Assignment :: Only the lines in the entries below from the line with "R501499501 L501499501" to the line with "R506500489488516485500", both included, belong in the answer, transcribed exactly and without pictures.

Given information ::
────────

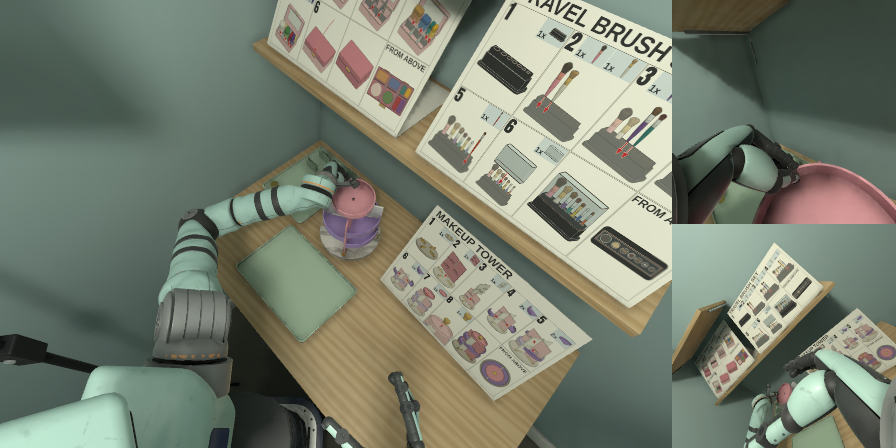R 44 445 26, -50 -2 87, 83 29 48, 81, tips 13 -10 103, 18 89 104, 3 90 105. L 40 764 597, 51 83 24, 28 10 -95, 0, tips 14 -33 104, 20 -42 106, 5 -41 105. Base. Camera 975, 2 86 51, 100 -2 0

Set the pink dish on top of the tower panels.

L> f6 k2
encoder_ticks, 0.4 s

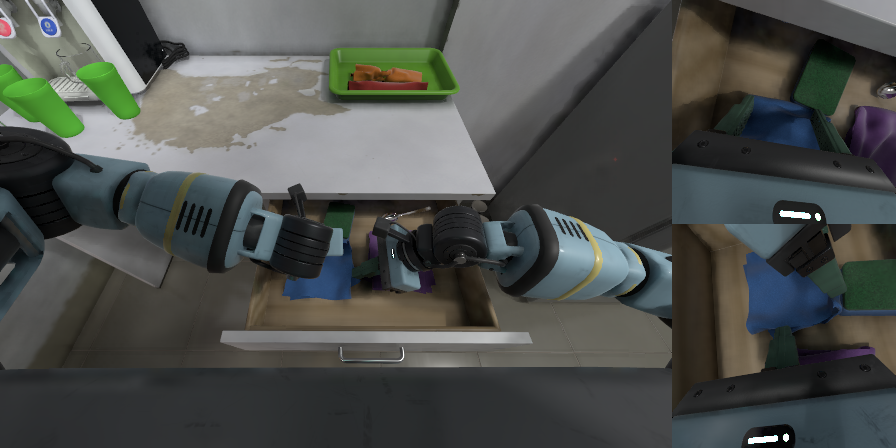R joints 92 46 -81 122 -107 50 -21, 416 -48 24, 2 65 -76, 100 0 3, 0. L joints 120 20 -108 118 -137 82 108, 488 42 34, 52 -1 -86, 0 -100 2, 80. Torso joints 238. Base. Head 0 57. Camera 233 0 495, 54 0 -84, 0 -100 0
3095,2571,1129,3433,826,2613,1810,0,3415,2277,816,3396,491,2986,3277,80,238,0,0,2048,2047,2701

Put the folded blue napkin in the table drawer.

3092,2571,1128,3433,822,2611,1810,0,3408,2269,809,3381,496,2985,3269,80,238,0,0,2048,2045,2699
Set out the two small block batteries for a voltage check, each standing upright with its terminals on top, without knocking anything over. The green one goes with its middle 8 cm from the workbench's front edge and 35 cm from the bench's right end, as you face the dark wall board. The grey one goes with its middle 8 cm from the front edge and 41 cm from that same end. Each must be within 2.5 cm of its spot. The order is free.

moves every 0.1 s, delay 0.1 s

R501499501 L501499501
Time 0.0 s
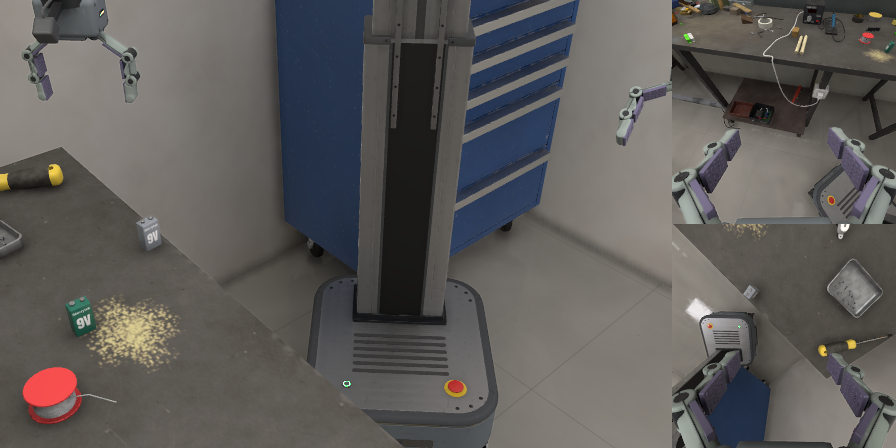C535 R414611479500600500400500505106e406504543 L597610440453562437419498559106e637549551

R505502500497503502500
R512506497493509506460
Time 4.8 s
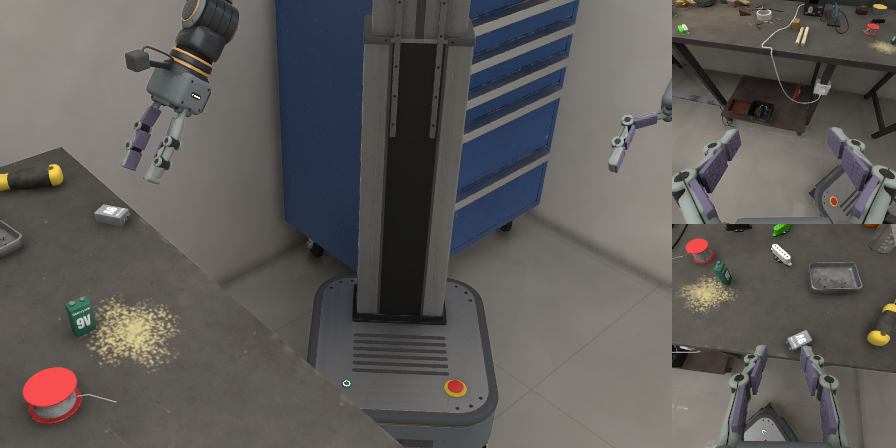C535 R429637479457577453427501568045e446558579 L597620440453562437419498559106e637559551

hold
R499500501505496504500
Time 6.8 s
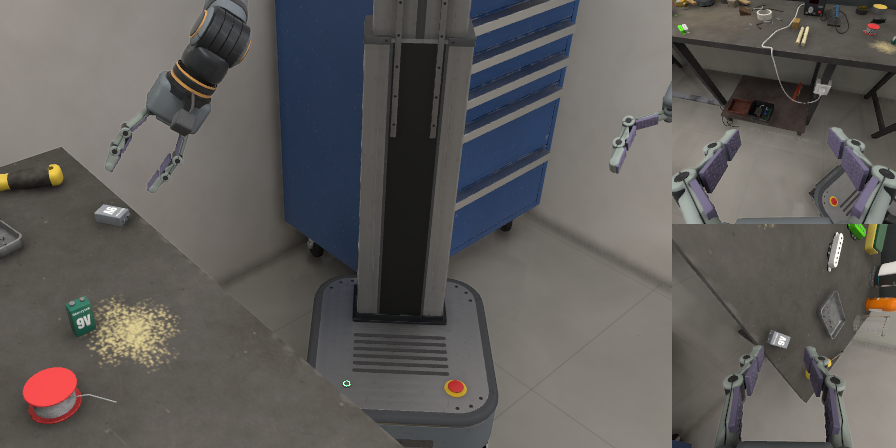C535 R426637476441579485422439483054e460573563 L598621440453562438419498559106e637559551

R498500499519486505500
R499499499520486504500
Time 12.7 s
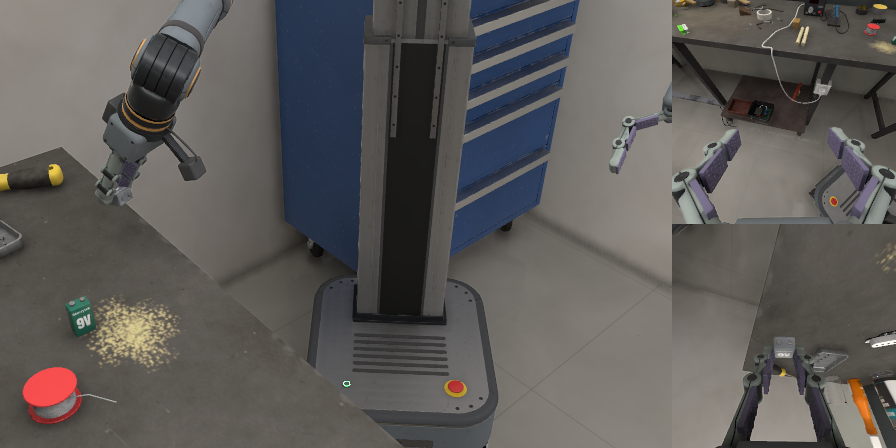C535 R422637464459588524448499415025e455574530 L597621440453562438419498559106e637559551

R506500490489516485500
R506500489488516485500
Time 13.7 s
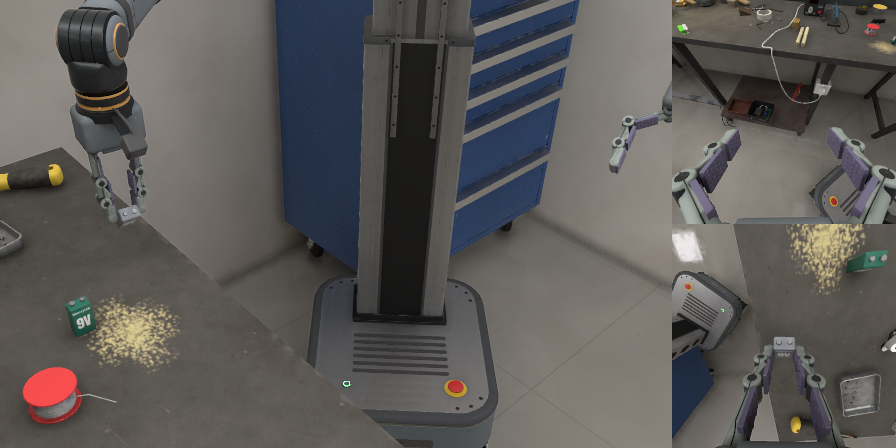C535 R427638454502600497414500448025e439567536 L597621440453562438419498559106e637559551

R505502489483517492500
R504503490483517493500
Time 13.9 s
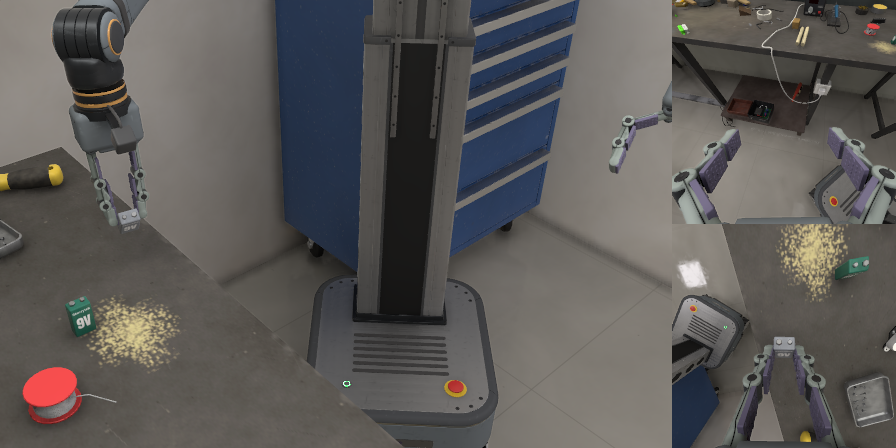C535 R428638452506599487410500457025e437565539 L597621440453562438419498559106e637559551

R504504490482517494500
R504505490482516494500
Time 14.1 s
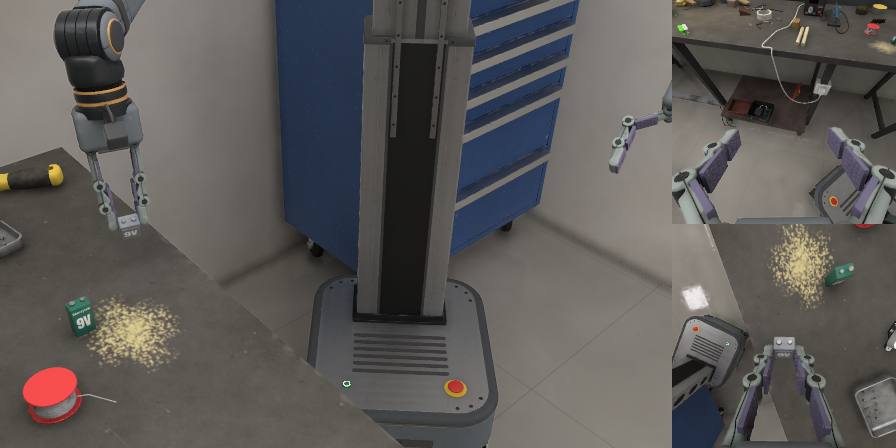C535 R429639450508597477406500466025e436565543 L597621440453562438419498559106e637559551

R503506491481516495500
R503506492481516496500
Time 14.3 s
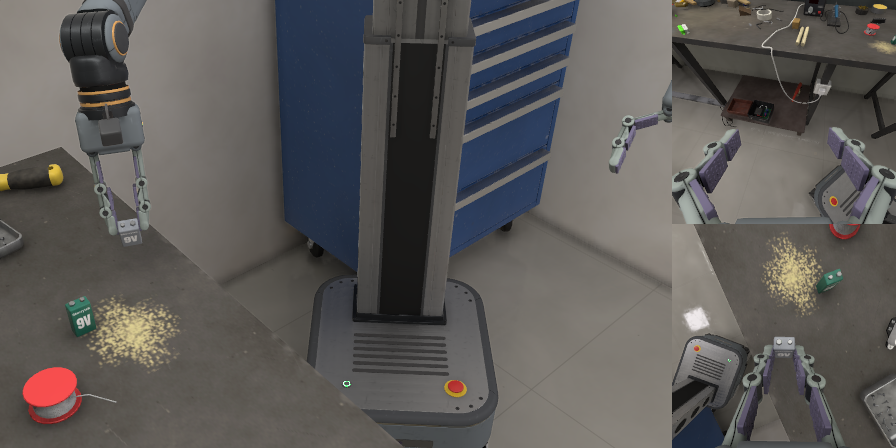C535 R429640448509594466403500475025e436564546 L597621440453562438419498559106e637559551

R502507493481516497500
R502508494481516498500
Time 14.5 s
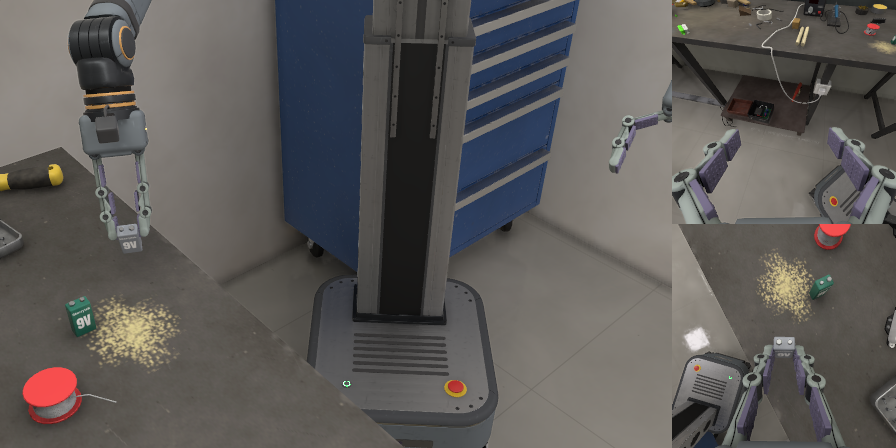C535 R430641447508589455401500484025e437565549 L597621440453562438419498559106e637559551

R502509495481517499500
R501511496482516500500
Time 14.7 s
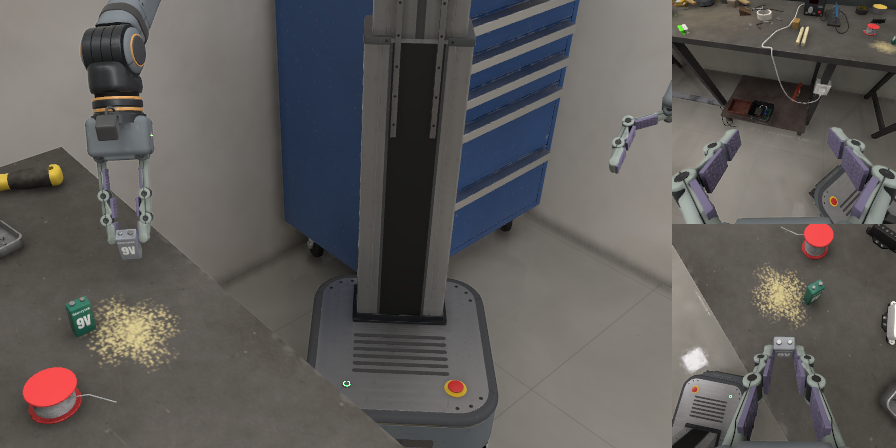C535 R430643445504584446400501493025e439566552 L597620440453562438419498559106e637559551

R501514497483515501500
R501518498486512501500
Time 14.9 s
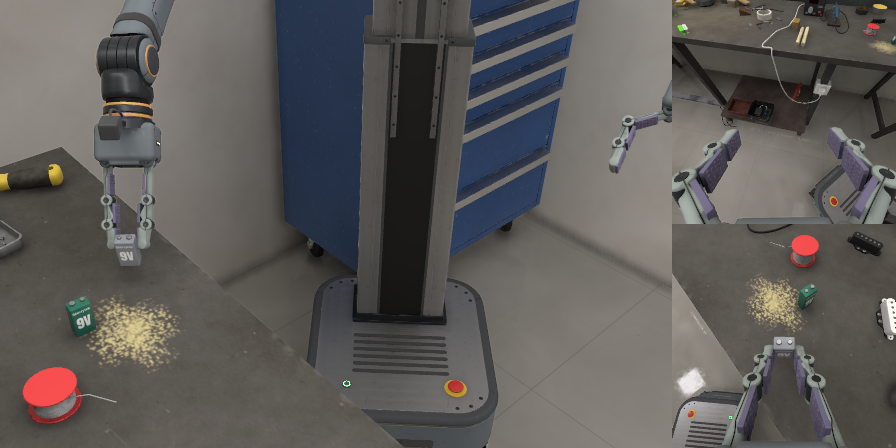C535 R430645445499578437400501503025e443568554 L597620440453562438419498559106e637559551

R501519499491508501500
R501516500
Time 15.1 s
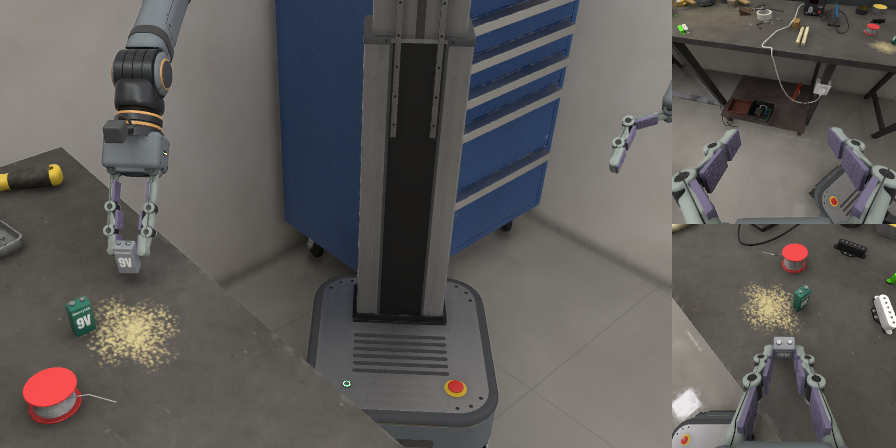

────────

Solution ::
R501499501 L501499501
Time 0.0 s
C535 R414611479500600500400500505106e406504543 L597610440453562437419498559106e637549551

R505502500497503502500
R512506497493509506460
Time 4.8 s
C535 R429637479457577453427501568045e446558579 L597620440453562437419498559106e637559551

hold
R499500501505496504500
Time 6.8 s
C535 R426637476441579485422439483054e460573563 L598621440453562438419498559106e637559551

R498500499519486505500
R499499499520486504500
Time 12.7 s
C535 R422637464459588524448499415025e455574530 L597621440453562438419498559106e637559551

R506500490489516485500
R506500489488516485500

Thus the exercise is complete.